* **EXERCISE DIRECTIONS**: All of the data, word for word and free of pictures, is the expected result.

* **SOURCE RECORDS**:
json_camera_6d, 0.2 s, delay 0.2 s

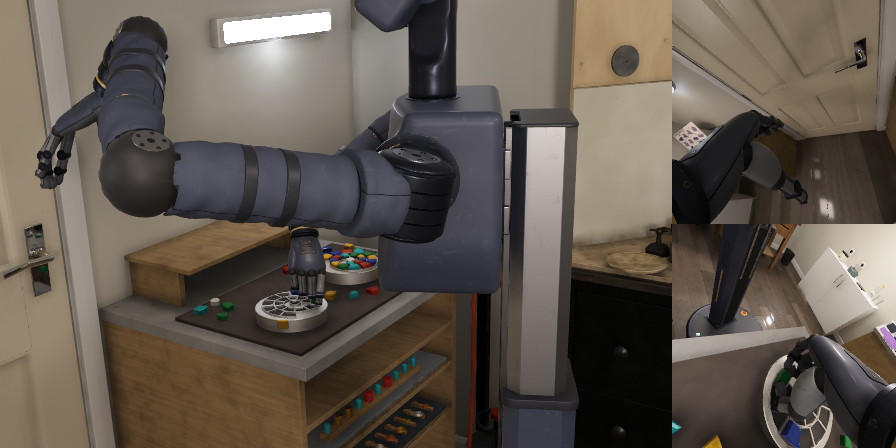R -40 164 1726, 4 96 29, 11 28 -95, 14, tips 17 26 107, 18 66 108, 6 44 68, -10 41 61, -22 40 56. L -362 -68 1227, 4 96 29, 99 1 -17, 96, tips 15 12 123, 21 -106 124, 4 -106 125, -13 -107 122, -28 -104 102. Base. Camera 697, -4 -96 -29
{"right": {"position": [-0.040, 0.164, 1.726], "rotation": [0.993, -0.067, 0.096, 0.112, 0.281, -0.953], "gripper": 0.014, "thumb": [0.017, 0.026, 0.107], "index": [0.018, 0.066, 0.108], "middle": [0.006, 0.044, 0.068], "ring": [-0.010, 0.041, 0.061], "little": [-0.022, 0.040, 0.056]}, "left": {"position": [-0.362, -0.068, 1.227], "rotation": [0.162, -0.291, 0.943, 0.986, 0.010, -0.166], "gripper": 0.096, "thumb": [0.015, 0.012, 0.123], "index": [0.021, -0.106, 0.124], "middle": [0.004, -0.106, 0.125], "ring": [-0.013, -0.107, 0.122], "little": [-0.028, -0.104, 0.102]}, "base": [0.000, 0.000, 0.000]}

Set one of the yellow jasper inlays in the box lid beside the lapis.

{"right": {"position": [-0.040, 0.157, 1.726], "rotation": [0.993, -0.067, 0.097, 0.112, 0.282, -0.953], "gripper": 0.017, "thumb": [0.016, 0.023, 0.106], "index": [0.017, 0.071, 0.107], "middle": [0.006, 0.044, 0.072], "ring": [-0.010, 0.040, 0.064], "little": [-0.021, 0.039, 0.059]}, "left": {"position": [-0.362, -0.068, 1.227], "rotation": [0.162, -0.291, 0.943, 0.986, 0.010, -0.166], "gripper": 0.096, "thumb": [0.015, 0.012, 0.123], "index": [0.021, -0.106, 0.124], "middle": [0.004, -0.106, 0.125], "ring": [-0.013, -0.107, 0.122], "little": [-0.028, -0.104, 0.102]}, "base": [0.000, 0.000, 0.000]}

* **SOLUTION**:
json_camera_6d, 0.2 s, delay 0.2 s

R -40 164 1726, 4 96 29, 11 28 -95, 14, tips 17 26 107, 18 66 108, 6 44 68, -10 41 61, -22 40 56. L -362 -68 1227, 4 96 29, 99 1 -17, 96, tips 15 12 123, 21 -106 124, 4 -106 125, -13 -107 122, -28 -104 102. Base. Camera 697, -4 -96 -29
{"right": {"position": [-0.040, 0.164, 1.726], "rotation": [0.993, -0.067, 0.096, 0.112, 0.281, -0.953], "gripper": 0.014, "thumb": [0.017, 0.026, 0.107], "index": [0.018, 0.066, 0.108], "middle": [0.006, 0.044, 0.068], "ring": [-0.010, 0.041, 0.061], "little": [-0.022, 0.040, 0.056]}, "left": {"position": [-0.362, -0.068, 1.227], "rotation": [0.162, -0.291, 0.943, 0.986, 0.010, -0.166], "gripper": 0.096, "thumb": [0.015, 0.012, 0.123], "index": [0.021, -0.106, 0.124], "middle": [0.004, -0.106, 0.125], "ring": [-0.013, -0.107, 0.122], "little": [-0.028, -0.104, 0.102]}, "base": [0.000, 0.000, 0.000]}

Set one of the yellow jasper inlays in the box lid beside the lapis.

{"right": {"position": [-0.040, 0.157, 1.726], "rotation": [0.993, -0.067, 0.097, 0.112, 0.282, -0.953], "gripper": 0.017, "thumb": [0.016, 0.023, 0.106], "index": [0.017, 0.071, 0.107], "middle": [0.006, 0.044, 0.072], "ring": [-0.010, 0.040, 0.064], "little": [-0.021, 0.039, 0.059]}, "left": {"position": [-0.362, -0.068, 1.227], "rotation": [0.162, -0.291, 0.943, 0.986, 0.010, -0.166], "gripper": 0.096, "thumb": [0.015, 0.012, 0.123], "index": [0.021, -0.106, 0.124], "middle": [0.004, -0.106, 0.125], "ring": [-0.013, -0.107, 0.122], "little": [-0.028, -0.104, 0.102]}, "base": [0.000, 0.000, 0.000]}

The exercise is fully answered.